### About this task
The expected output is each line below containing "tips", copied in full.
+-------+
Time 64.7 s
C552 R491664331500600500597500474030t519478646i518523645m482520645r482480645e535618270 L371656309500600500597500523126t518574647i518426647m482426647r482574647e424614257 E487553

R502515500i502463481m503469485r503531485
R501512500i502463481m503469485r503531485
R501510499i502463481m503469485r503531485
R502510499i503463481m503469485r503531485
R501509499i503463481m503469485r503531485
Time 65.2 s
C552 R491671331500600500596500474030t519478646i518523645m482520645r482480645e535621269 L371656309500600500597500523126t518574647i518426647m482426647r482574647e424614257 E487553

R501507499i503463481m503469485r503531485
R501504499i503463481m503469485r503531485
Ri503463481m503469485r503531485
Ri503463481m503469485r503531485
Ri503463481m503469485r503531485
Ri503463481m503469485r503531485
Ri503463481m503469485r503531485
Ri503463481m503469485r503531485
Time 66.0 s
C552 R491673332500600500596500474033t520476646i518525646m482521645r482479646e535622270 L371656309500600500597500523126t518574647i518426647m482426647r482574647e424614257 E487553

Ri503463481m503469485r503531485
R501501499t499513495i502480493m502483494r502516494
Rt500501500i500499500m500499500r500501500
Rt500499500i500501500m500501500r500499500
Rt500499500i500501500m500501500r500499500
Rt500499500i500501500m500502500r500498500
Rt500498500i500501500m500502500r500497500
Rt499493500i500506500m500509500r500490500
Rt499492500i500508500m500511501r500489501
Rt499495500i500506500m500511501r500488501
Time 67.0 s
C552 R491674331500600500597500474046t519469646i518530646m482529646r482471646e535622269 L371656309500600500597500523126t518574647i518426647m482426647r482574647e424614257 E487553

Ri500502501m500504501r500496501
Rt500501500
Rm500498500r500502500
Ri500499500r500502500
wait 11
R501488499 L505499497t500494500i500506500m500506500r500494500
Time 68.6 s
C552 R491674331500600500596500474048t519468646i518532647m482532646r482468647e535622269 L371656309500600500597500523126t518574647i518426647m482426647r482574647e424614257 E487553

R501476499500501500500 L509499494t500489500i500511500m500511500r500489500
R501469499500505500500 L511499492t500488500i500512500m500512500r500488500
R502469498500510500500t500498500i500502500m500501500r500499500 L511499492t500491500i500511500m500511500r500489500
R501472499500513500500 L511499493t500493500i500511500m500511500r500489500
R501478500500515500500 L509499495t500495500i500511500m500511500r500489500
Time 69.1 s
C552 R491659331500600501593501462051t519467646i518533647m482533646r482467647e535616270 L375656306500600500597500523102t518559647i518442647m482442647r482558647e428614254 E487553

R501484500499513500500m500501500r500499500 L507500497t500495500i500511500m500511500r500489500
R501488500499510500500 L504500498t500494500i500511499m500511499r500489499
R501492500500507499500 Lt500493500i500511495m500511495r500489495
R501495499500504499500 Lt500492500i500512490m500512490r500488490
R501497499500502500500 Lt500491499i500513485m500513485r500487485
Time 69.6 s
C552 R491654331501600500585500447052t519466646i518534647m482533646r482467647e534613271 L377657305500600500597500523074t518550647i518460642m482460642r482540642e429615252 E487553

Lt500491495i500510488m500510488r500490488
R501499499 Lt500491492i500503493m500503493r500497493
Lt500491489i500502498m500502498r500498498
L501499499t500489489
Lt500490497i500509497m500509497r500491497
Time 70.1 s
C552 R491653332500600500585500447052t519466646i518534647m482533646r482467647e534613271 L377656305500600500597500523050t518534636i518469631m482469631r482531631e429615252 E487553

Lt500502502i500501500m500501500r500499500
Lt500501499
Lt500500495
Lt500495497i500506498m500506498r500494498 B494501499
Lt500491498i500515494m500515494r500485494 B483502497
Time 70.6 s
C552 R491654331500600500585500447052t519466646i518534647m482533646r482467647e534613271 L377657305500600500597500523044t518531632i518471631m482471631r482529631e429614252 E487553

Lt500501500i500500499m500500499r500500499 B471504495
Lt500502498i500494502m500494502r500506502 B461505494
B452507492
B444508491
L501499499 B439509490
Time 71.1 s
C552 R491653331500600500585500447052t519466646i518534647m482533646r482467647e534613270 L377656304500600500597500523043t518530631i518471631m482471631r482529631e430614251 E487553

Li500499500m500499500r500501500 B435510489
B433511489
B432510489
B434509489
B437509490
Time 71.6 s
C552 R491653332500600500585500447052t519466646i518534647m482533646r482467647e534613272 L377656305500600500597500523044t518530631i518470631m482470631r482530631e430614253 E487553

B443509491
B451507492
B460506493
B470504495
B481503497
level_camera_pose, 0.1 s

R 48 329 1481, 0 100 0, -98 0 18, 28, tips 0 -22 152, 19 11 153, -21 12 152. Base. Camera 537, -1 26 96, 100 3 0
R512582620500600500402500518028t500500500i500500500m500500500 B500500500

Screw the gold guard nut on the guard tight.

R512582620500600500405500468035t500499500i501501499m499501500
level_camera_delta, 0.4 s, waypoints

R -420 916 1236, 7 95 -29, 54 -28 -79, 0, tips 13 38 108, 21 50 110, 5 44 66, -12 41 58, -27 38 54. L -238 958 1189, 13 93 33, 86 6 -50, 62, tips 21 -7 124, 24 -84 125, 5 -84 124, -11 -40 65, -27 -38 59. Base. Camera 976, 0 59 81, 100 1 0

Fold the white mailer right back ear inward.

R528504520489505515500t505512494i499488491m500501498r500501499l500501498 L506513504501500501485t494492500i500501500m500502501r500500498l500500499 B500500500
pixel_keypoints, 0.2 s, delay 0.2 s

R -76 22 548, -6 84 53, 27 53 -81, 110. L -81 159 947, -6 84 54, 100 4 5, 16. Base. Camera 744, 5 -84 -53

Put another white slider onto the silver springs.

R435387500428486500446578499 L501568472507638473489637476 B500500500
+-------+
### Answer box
R 48 329 1481, 0 100 0, -98 0 18, 28, tips 0 -22 152, 19 11 153, -21 12 152. Base. Camera 537, -1 26 96, 100 3 0
R -420 916 1236, 7 95 -29, 54 -28 -79, 0, tips 13 38 108, 21 50 110, 5 44 66, -12 41 58, -27 38 54. L -238 958 1189, 13 93 33, 86 6 -50, 62, tips 21 -7 124, 24 -84 125, 5 -84 124, -11 -40 65, -27 -38 59. Base. Camera 976, 0 59 81, 100 1 0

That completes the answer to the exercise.